There is one case where the chi-squared space and error space match,
and that is at the limit of the minimum when the chi-squared space
becomes quadratic. This happens when you zoom right into the minimum.
The correlation matrix approach makes this assumption. Monte Carlo
simulations do not. In fact, Monte Carlo simulations are the gold
standard. There is no technique which is better than Monte Carlo
simulations, if you use enough simulations. You can only match it by
deriving exact symbolic error equations.
Therefore you really should investigate how your optimisation space is
perturbed by Monte Carlo simulations to understand the correlation -
or non-correlation - of the chi-squared curvature and the parameter
errors. Try mapping the minimum for the simulations and see if the
distribution of minima matches the chi-squared curvature
(http://gna.org/task/download.php?file_id=23527).
Regards,
Edward
On 16 January 2015 at 17:14, Troels E. Linnet
<NO-REPLY.INVALID-ADDRESS@xxxxxxx> wrote:
URL:
<http://gna.org/task/?7882>
Summary: Implement Monte-Carlo simulation, where errors are
generated with width of standard deviation or residuals
Project: relax
Submitted by: tlinnet
Submitted on: Fri 16 Jan 2015 04:14:30 PM UTC
Should Start On: Fri 16 Jan 2015 12:00:00 AM UTC
Should be Finished on: Fri 16 Jan 2015 12:00:00 AM UTC
Category: relax's source code
Priority: 5 - Normal
Status: In Progress
Percent Complete: 0%
Assigned to: tlinnet
Open/Closed: Open
Discussion Lock: Any
Effort: 0.00
_______________________________________________________
Details:
This is implemented due to strange results.

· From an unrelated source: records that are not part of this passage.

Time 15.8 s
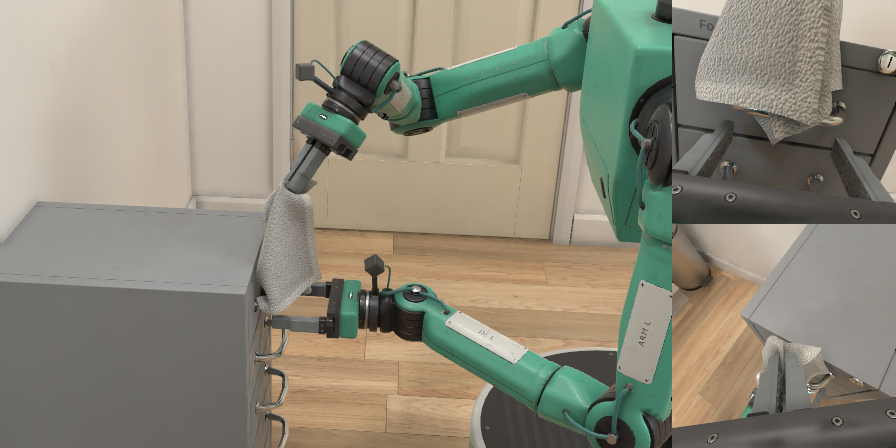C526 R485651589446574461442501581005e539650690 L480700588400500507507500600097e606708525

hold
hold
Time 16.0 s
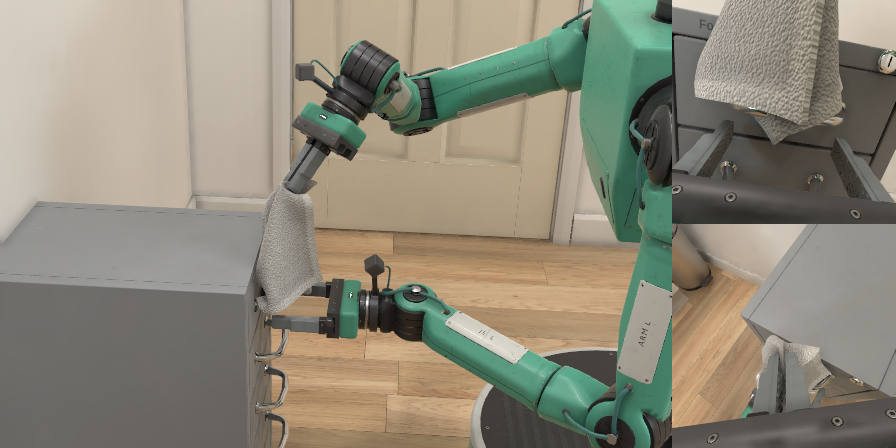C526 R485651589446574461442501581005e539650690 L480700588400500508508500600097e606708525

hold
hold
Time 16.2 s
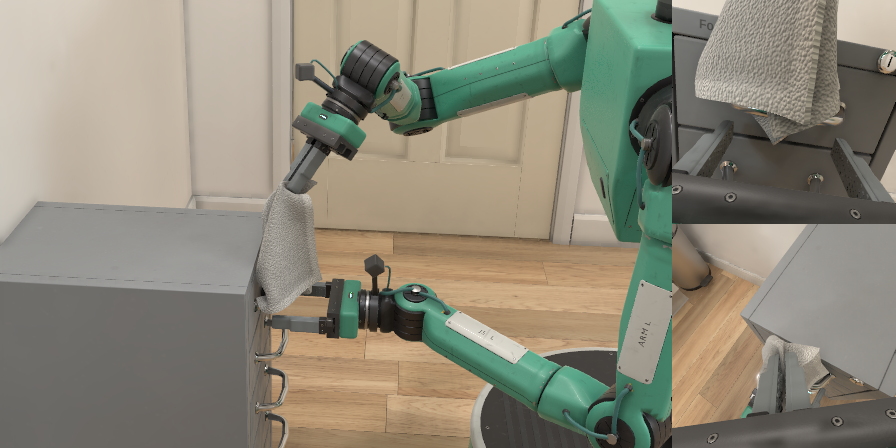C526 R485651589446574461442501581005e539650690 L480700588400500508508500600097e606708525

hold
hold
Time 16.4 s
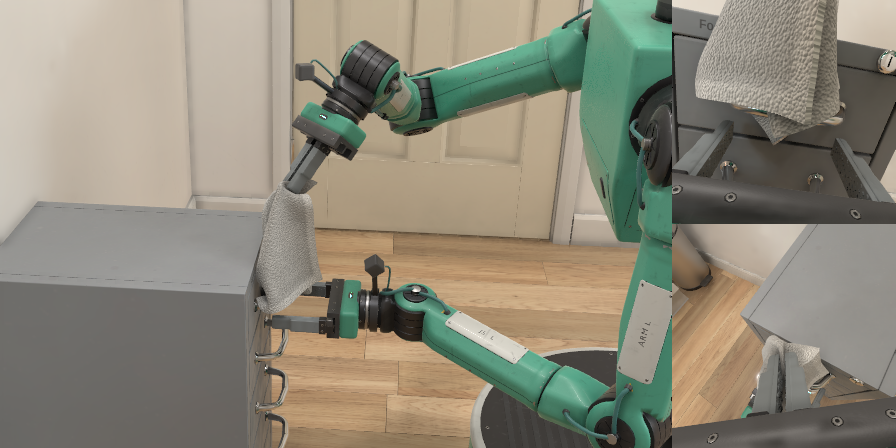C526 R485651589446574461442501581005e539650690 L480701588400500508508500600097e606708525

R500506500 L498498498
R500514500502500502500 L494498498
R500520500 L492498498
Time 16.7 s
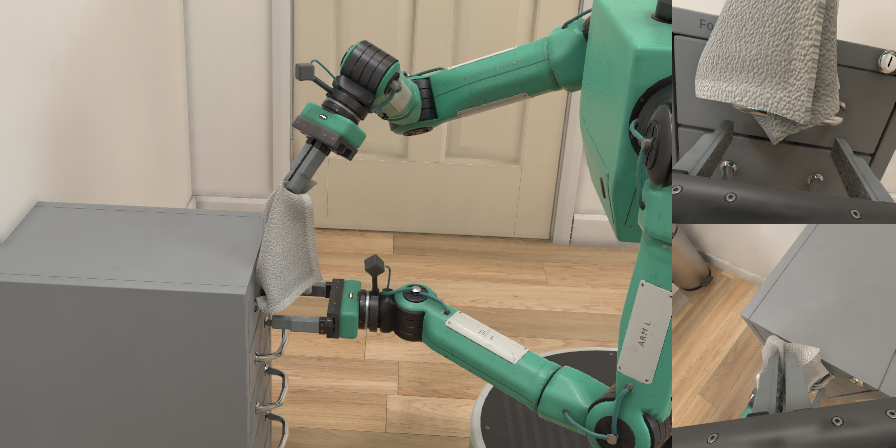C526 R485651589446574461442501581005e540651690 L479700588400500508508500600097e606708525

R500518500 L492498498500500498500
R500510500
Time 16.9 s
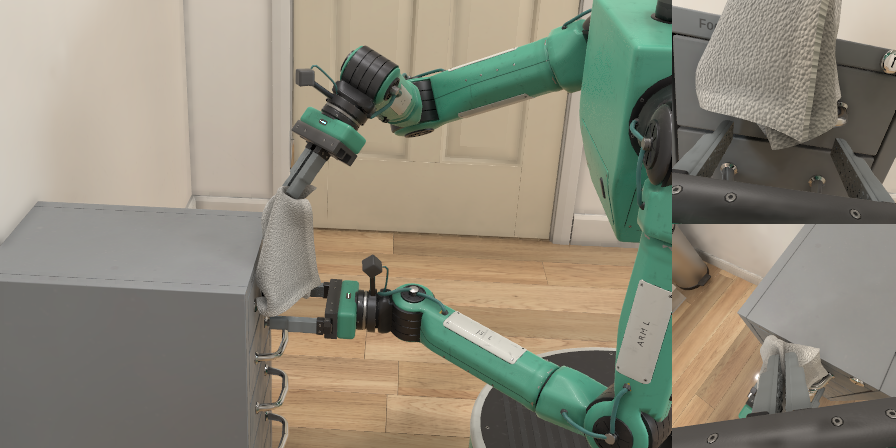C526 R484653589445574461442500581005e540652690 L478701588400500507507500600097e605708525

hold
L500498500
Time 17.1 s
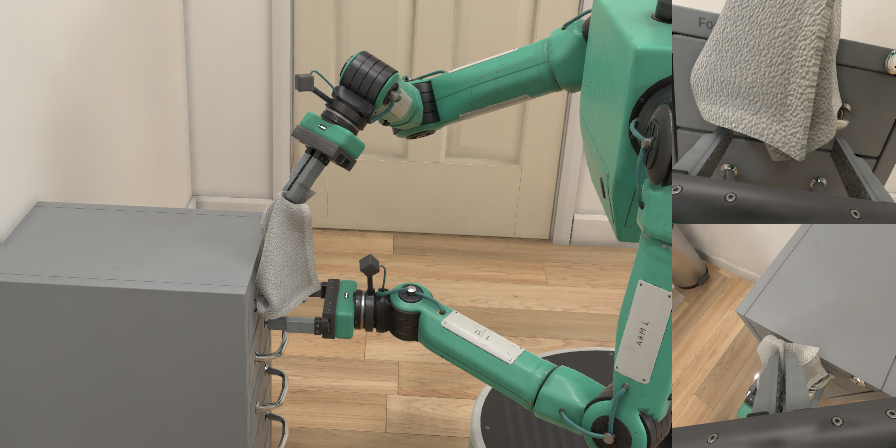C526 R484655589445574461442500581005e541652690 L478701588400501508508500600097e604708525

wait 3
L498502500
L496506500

A relaxation dispersion on data with 61 spins, and a monte carlo simulation
with 500 steps, showed un-expected low errors.
-------
results.read(file=fname_results, dir=dir_results)
# Number of MC
mc_nr = 500
monte_carlo.setup(number=mc_nr)
monte_carlo.create_data()
monte_carlo.initial_values()
minimise.execute(min_algor='simplex', func_tol=1e-25, max_iter=int(1e7),
constraints=True)
monte_carlo.error_analysis()
--------
The kex was 2111 and with error 16.6.
When performing a dx.map, some weird results was found:
i_sort dw_sort pA_sort kex_sort chi2_sort
471 4.50000 0.99375 2125.00000 4664.31083
470 4.50000 0.99375 1750.00000 4665.23872
So, even a small change with chi2, should reflect a larger
deviation with kex.
It seems, that change of R2eff values according to their errors, is not
"enough".
According to the regression book of Graphpad
http://www.graphpad.com/faq/file/Prism4RegressionBook.pdf
Page 33, and 104.
Standard deviation of residuals is:
Sxy = sqrt(SS/(N-p))
where SS is sum of squares. N - p, is the number of degrees of freedom.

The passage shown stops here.